Anthropic's three major announcements: new models, computer use API, and an analysis tool
Anthropic made several important announcements this week, starting with the launch of the upgraded Claude 3.5 Sonnet and the new Claude 3.5 Haiku. Interestingly, Anthropic notes that Claude 3.5 Haiku, the smallest in the current family of Claude models, has a performance matching Claude 3 Opus, the largest model from Claude's previous generation. Claude 3.5 Sonnet is available immediately, while Claude 3.5 Haiku will be released shortly.
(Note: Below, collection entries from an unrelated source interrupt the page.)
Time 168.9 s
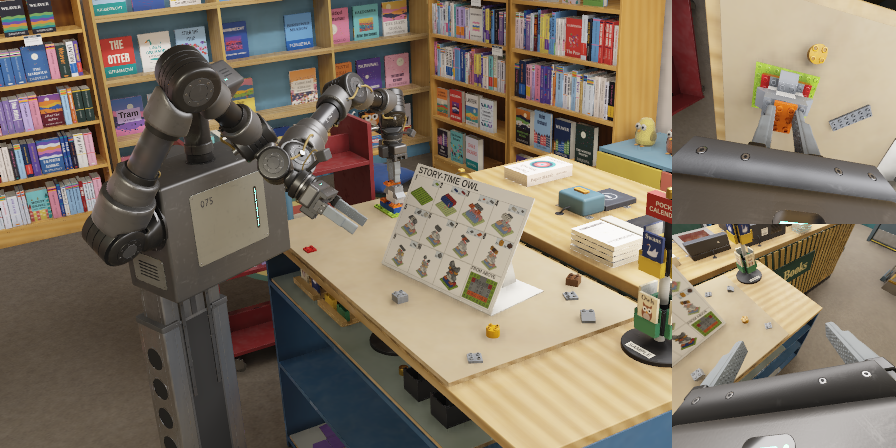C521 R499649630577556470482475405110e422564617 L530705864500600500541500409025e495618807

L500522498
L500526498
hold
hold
The released results show that the upgraded Claude 3.5 Sonnet scores higher than its predecessor in all evaluated benchmarks. Remarkably, the two areas of most improvement are agentic coding (SWE-bench Verified), where the new Sonnet displays an improvement from 33.4% to 49.0%, and agentic tool use as tested by the TAU-bench. In the TAU-bench airline domain, Claude 3.5 Sonnet upped its predecessor's score by an impressive 10%, from 36% to 46%. These scores represent a milestone in providing Claude with agentic capabilities and are also quite relevant for the debuted public beta of the computer use API.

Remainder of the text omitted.